A researcher from the VUB has developed a system that makes it possible to predict the failure of wind turbines due to early failure of components. He has specialized in condition monitoring, which involves monitoring the state of the machine using data generated by the sensors on the wind turbine, along with artificial intelligence. "If operators can anticipate that a particular component will fail, they can replace it during regular maintenance, so the turbine doesn't have to be idle," says Dr. Xavier Chesterman, who completed his PhD on this complex issue.
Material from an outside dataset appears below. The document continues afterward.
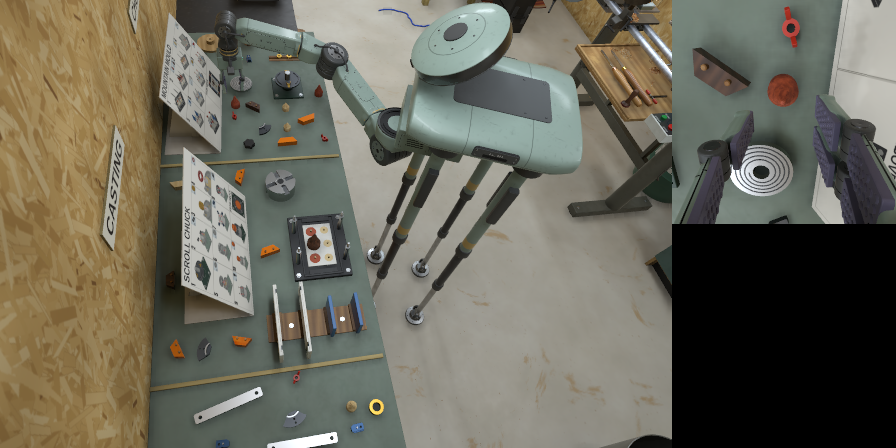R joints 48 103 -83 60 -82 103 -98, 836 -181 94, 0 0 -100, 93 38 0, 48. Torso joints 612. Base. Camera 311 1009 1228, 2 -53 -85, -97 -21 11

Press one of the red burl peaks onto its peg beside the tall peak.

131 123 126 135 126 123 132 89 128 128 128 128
Early failure of turbine components, which results in downtime of the wind turbine, has an impact on profitability. On average, an offshore wind turbine fails 8.3 times per year (Carroll et al., 2016). Some components, depending on the type of wind turbine, are more prone to defects. These often involve the generator, the gearbox, or subcomponents of these parts, such as bearings and other moving elements.
The downtime costs operators, both offshore and on land, a lot of money. "Replacing those components during normal maintenance can significantly reduce maintenance costs and downtime," says Chesterman. "Predicting and diagnosing wind turbine failures is currently a problem that has not yet been adequately solved. A useful methodology must be able to detect various types of faults before they actually occur. The methodology must not only be able to detect when a component starts behaving abnormally but also interpret patterns in the abnormal behavior and prevent the defect from happening."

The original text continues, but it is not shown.